Experience with Dollar Cost Averaging and Lump Sum Investing
Dollar Cost Averaging (DCA), simply put, is a "couch potato investing" strategy for many. This is great for people who
Don't want to follow the markets and investments very closely
Don't want to guess which way the market is going
Have a long time horizon
And content with riding the systematic economic expansion, or in crypto, user base and ecosystem expansion
DCA is great for people who are starting out without a lot of capital, and can be used as a forced saving/investing tactic to "pay yourself first"
Lump Sum Investing is typically a one time or infrequent investment. You buy it once and it does not repeat on a regular interval
This can be the first time you buy the crypto, just want to "get-in" so you are no longer a no-coiner, and you are unsure if this is right for you
This can be a "top-up" after a market sell off, with the extra cash you have on the sideline
This can be after you have sold a property, received a significant payout, closed a big sale, receive an inheritance, or in rare case won the lottery, and you put the money to work
My investment style is doing both
A portion of every pay goes into DCA (invest and forget about it), and another portion is set aside as "dry powder"
The savings set aside are used for lump sum investing when an opportunity arise, you know, "buy that dip" (that keeps on dipping and dipping and hope I don't run out of funds) :)
It is important to keep some powders dry to capitalize that once a decade or cycle opportunities for the potential of an outsized gain.

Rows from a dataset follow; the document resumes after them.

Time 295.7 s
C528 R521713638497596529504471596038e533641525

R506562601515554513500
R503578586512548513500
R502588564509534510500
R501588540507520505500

For example, April 2020 when oil price went negative due to supply significantly outstripped demand, this is an outlier event and is not sustainable. People still have their cars, travel will come back eventually, the market will work itself out. Some companies will go belly up and there were a lot of collateral damages (everything was down down down including bitcoin), but the strong ones will emerge stronger after this crisis as post-crisis there will be less competitions - same thing can be said for crypto as well, lots of shitcoins are turned into worthless zombies. This is the exact moment where having the dry powder affords you to capitalize those opportunities.

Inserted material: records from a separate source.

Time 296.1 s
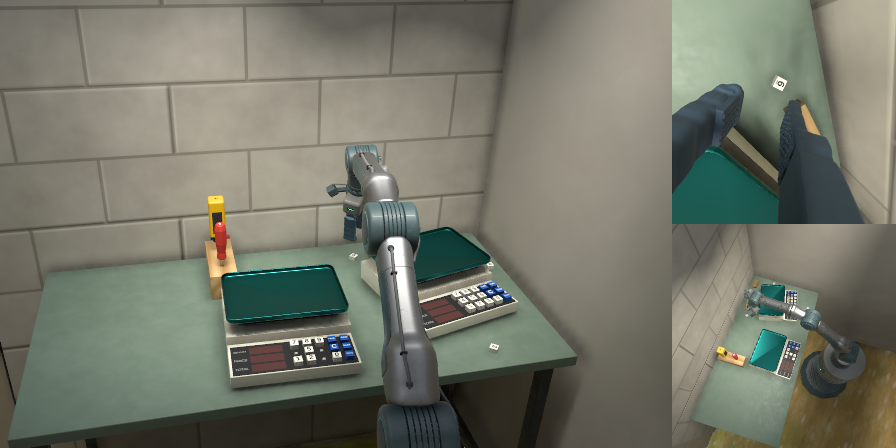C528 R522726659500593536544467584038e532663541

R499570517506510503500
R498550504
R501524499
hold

Those deep discounts don't come often in the traditional market, but in crypto the extreme volatility happens more frequently and in shorter cycles. What goes up must come down, but for a growing and expanding market it will be higher highs and higher lows overall (and there will always be those that don't make it). As the userbase and use-case continue to expand - crypto is still in the systematic growth phase and it is not going to end any time soon. Why? Look around you, there are still so much untapped opportunities!
It can be very uncomfortable while the market is going down, but those are excellent buying opportunities. People who have picked up shares or coins at discounted price level would be glad that they did, whether it is through DCA or the courageous and calculated lump sum at a price that is much lower than you would be willing to pay for not too long ago.